B1 tenant↔tenant (inside every shared component) · B2 agent↔control plane · B3 ingest surfaces (bus, OTLP, webhooks) · B4 control plane↔stores · B5 operator/provider plane↔tenant data · B6 AI/MCP↔models and callers · B7 build/release↔deployments · B8 agent↔monitored host.

3. Attacker profiles

  1. External unauthenticated — internet/intranet reach to exposed listeners.
  2. Malicious tenant (the defining multi-tenant adversary) — valid credentials, hostile intent, aims at B1.
  3. On-path network attacker — can intercept/inject between components.
  4. Compromised monitored host — controls traffic the agent observes and the local libssl the L7 probe attaches to.
  5. Compromised agent node — has the agent's identity and CAP_BPF.
  6. Malicious/compelled provider operator — legitimate provider-plane access, wants silent tenant-data reach (B5).
  7. Supply-chain attacker — targets deps, CI, artifacts (B7).
  8. Prompt-injection attacker — plants payloads in telemetry that the AI layer will read (B6); needs no credentials at all.

4. STRIDE by boundary — mitigations (evidence) and gaps (register IDs)

B1 — Tenant ↔ tenant (the outermost boundary)

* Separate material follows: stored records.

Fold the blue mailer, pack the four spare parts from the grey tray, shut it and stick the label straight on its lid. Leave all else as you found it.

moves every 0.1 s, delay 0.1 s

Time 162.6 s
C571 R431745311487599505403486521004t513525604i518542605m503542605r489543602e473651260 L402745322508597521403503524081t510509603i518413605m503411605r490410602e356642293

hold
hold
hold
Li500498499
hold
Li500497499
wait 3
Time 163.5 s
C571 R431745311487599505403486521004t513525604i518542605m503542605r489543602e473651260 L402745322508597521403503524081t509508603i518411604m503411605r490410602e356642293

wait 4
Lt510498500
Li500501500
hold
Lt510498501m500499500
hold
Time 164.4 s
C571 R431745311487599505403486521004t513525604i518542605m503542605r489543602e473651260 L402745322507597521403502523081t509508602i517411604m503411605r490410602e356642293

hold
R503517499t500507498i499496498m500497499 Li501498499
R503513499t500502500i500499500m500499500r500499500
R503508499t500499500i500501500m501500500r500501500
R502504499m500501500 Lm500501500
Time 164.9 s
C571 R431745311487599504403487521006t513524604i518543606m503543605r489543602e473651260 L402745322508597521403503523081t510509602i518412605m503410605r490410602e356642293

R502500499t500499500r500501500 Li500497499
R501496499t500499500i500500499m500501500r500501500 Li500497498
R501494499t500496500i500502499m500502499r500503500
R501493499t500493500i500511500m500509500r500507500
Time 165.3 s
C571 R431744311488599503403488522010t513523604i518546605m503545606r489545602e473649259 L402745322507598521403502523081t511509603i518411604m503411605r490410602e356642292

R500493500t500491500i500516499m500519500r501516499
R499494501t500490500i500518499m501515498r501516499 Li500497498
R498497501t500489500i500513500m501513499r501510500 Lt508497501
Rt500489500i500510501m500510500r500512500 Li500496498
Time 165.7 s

This is the boundary that matters most: a malicious tenant with valid credentials trying to reach another tenant's data. The full storage-layer mechanism is in tenant-isolation.md; the summary by threat:

Threat (STRIDE) Mitigation — evidence
Info disclosure: cross-tenant read RLS forced at the storage layer (internal/tenancy, migrations); the cross-tenant-isolation CI job runs the suite against real Postgres on every pass. ClickHouse adds tenant_id partition keys, ErrNoTenant pre-flight refusals, and DB-level row policies, gated against real ClickHouse (internal/store/*/isolation_clickhouse_test.go). For the TSDB, the query proxy forces the tenant label and refuses any unscoped forward (internal/promapi/upstream.go)
Tampering: writing into another tenant tenant resolved at the edge and propagated API → bus → store; bus messages are tenant-keyed; consumers stamp and verify
DoS: noisy neighbor per-tenant fairness gate ahead of the pipeline (internal/fairness); per-agent and per-tenant cardinality caps (internal/pipeline/cardinality.go); bounded async publish that sheds load with a counter, never silently (internal/bus/kafka.go); a noisy-neighbor SLO gate runs every CI pass at the documented latency floor (internal/perf/scale.go)
Elevation: tenant → other tenant via AI/MCP the AI/MCP query layer enforces tenant first, then RBAC, on every call; an end-to-end tenancy assertion runs over the public API (test/e2e)
Repudiation per-tenant tamper-evident audit chains; erasure produces store-by-store attestations

B2 — Agent ↔ control plane

Threat Mitigation — evidence
Spoofed agent / spoofed control plane mTLS with a SPIFFE-style tenant-bound identity (no plaintext agent transport exists) and a mandatory trust-domain pin — wrong trust domain, rejected handshake
Tampering in transit TLS 1.2+/1.3 via the hardened configs in internal/crypto; no plaintext agent transport
Fleet takeover via updates No self-update channel exists; upgrades are operator-driven waves of cosign-signed artifacts with registry verification and halt-on-error (internal/agent/rollout.go)
Rogue agent floods fairness + cardinality caps as in B1; per-agent registry identity, version-skew-gated handshake (internal/lifecycle/version.go)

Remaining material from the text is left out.